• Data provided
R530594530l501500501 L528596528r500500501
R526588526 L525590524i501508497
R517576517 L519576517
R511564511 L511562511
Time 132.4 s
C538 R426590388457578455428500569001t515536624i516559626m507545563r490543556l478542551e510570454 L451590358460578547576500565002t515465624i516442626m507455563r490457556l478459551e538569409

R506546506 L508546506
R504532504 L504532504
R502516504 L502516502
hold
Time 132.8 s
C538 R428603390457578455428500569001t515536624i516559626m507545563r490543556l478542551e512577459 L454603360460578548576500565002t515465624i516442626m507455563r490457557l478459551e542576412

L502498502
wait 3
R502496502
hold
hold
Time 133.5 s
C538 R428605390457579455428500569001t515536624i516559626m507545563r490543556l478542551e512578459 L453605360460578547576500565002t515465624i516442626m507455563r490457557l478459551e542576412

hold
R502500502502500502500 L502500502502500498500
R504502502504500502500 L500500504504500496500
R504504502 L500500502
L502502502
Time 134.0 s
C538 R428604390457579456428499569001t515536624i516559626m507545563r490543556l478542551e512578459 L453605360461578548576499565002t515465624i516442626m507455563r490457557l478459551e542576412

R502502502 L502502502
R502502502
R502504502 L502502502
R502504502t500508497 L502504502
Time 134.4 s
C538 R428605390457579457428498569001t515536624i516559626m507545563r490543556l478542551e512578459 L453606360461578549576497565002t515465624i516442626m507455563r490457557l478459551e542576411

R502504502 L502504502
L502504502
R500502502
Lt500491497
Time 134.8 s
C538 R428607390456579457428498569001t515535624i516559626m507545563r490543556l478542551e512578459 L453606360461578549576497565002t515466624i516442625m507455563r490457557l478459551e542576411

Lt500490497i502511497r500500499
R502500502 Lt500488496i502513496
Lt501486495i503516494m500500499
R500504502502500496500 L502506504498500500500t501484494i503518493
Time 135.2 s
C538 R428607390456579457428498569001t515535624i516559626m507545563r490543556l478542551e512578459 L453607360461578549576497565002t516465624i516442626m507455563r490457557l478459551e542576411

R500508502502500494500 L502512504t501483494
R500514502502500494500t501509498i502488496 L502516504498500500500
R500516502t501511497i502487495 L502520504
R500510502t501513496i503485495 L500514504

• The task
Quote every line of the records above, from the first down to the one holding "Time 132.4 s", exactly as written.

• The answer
R530594530l501500501 L528596528r500500501
R526588526 L525590524i501508497
R517576517 L519576517
R511564511 L511562511
Time 132.4 s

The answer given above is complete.